CAMBRIDGE/BERKELEY/BERLIM – As mudanças de paradigma no pensamento econômico dominante geralmente acompanham crises que exigem novas respostas, como ocorreu depois da estagflação – baixo crescimento e inflação elevada – ter atingido as economias avançadas na década de 1970. E pode estar acontecendo novamente, à medida que as democracias liberais confrontam uma onda de desconfiança popular na sua capacidade de servir aos seus cidadãos e enfrentar as múltiplas crises – que vão das alterações climáticas às insuportáveis desigualdades ​​e aos grandes conflitos globais – que ameaçam o nosso futuro.

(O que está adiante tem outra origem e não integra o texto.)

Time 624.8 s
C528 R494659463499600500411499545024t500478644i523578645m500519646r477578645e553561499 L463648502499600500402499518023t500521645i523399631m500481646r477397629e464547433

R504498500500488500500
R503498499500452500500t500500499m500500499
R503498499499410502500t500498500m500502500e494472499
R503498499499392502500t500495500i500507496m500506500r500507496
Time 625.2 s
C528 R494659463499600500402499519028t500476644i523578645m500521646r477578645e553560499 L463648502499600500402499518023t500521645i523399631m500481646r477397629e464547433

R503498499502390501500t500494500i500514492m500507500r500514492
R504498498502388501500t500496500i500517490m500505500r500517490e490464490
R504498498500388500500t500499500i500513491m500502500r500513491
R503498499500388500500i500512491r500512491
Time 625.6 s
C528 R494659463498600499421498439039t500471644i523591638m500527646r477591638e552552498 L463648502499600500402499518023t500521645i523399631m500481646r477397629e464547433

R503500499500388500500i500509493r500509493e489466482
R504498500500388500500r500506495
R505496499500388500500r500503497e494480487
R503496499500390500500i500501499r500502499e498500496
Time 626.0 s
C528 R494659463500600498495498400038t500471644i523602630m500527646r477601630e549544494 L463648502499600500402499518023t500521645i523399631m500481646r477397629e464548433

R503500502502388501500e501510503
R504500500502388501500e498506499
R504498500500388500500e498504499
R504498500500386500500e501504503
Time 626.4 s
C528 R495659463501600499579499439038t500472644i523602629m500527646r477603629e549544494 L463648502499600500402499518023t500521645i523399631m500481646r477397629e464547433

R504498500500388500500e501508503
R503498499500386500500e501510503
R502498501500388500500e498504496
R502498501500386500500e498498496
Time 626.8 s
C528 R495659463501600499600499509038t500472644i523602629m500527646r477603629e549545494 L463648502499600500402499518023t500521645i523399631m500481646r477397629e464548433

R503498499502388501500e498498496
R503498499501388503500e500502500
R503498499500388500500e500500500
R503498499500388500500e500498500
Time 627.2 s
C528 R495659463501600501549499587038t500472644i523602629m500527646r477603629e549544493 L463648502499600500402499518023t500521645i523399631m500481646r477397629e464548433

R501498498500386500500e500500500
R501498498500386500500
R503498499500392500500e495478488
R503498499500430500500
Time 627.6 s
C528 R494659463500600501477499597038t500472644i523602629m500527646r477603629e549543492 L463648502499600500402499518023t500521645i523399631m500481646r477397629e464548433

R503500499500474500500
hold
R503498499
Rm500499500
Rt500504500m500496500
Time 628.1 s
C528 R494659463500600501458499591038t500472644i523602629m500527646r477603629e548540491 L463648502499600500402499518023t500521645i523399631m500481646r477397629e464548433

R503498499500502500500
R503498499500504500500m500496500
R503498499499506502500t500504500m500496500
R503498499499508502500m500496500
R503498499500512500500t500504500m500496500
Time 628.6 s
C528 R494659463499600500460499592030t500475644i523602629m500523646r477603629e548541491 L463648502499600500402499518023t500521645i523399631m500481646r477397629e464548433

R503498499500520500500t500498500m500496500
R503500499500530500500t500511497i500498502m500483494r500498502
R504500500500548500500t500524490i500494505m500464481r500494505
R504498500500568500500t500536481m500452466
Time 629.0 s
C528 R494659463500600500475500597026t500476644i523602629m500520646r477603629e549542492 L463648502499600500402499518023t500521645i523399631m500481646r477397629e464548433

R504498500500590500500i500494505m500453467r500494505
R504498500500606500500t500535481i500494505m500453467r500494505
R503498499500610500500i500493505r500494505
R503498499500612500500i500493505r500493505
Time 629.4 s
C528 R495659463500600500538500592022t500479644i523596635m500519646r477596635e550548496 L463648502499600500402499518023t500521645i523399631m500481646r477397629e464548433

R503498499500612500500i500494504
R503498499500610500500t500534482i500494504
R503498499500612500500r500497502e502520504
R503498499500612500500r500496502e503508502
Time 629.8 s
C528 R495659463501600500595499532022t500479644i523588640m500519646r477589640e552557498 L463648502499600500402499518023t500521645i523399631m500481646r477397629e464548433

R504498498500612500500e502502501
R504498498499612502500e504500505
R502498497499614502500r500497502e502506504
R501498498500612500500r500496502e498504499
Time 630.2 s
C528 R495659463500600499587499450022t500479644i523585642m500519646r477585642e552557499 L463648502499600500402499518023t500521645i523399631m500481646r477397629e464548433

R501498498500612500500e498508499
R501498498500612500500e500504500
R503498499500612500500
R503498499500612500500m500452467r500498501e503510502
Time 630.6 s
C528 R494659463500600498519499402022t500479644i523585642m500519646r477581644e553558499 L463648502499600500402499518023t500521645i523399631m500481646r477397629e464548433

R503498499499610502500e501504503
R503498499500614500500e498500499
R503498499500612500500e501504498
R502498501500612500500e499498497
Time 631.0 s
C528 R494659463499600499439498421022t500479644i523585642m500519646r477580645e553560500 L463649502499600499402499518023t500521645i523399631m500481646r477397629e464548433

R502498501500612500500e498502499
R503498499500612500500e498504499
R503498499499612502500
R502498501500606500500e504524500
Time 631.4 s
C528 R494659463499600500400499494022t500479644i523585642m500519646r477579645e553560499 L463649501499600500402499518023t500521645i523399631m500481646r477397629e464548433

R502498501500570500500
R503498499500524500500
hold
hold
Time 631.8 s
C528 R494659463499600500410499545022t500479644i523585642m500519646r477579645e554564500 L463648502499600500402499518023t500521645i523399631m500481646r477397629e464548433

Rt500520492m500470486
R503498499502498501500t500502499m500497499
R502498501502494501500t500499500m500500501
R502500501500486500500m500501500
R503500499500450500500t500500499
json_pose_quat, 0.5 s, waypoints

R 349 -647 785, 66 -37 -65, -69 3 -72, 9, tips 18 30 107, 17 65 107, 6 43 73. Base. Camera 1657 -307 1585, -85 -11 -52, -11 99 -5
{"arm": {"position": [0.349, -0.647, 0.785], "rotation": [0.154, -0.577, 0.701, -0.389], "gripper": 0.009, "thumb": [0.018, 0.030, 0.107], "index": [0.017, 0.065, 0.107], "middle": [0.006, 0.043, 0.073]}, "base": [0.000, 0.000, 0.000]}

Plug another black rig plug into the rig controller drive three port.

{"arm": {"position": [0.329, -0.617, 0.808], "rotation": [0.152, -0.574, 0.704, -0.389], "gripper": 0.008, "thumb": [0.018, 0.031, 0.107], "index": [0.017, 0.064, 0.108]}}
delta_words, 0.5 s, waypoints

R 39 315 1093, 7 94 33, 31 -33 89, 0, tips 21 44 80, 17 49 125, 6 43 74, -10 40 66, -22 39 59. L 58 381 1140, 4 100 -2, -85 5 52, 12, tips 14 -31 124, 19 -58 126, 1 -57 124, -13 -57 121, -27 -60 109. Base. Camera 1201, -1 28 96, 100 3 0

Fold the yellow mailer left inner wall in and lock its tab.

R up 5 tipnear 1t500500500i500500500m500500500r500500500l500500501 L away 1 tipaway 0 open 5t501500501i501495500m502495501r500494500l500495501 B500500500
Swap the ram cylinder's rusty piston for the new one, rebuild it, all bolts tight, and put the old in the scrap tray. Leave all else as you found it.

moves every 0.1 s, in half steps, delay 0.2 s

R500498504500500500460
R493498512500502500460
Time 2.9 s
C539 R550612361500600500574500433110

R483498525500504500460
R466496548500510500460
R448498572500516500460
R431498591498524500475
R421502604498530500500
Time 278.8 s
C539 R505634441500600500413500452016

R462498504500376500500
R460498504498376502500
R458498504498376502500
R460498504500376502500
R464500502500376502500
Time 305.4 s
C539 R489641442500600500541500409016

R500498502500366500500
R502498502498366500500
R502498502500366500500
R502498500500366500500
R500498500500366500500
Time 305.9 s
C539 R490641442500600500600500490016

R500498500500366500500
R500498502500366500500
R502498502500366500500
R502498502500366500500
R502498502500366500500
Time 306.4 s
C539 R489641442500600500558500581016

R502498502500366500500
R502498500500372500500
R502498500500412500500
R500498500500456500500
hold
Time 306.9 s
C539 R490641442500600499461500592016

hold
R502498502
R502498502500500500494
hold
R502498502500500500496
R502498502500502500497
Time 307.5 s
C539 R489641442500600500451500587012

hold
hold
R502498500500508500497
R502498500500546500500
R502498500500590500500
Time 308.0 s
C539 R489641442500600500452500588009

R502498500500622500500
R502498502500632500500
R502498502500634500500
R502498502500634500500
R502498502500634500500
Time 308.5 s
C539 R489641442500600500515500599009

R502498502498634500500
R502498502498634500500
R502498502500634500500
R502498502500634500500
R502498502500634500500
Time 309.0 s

As consequências podem agora ser vistas nos Estados Unidos, onde o ex Presidente Donald Trump tem boas chances de vencer as eleições presidenciais de novembro. Da mesma forma, um governo de extrema-direita poderia assumir o poder na França após as antecipadas próximas eleições. Para evitar políticas populistas perigosas que exploram a raiva dos eleitores e para evitar grandes danos à humanidade e ao planeta, temos de abordar urgentemente as profundas causas do ressentimento das pessoas.

Com esse imperativo em mente, muitos economistas e profissionais de renome reuniram-se em Berlim no final de maio para uma cúpula organizada pelo Fórum Nova Economia. A cúpula “Reconquistar o Povo” levou a algo semelhante a um novo entendimento que poderá substituir o “Consenso de Washington” de mercado liberal, que durante quatro décadas enfatizou a primazia do livre comércio e dos fluxos de capital, da desregulamentação, da  privatização e de outras medidas pró-mercado.

A Declaração de Berlimpublicada no final do encontro foi assinada por dezenas de acadêmicos de destaque, incluindo o Prêmio Nobel Angus Deaton, Mariana Mazzucato e Olivier Blanchard, bem como por Thomas Piketty, Isabella Weber, Branko Milanovice muitos outros.

O Consenso de Washington tornou-se instável há algum tempo, desafiado por inúmeras  pesquisas que documentam o aumento da desigualdade de rendimentos e de riqueza e as suas causas, bem como reavaliaçõesdo papel da política industrial e das estratégias para combater as alterações climáticas. As recentes crises, para não mencionar o perigo de perder a luta pela própria democracia liberal, catalisaram um esforço para traduzir toda essa pesquisa em um  novo quadro comum de políticas para reconquistar os cidadãos.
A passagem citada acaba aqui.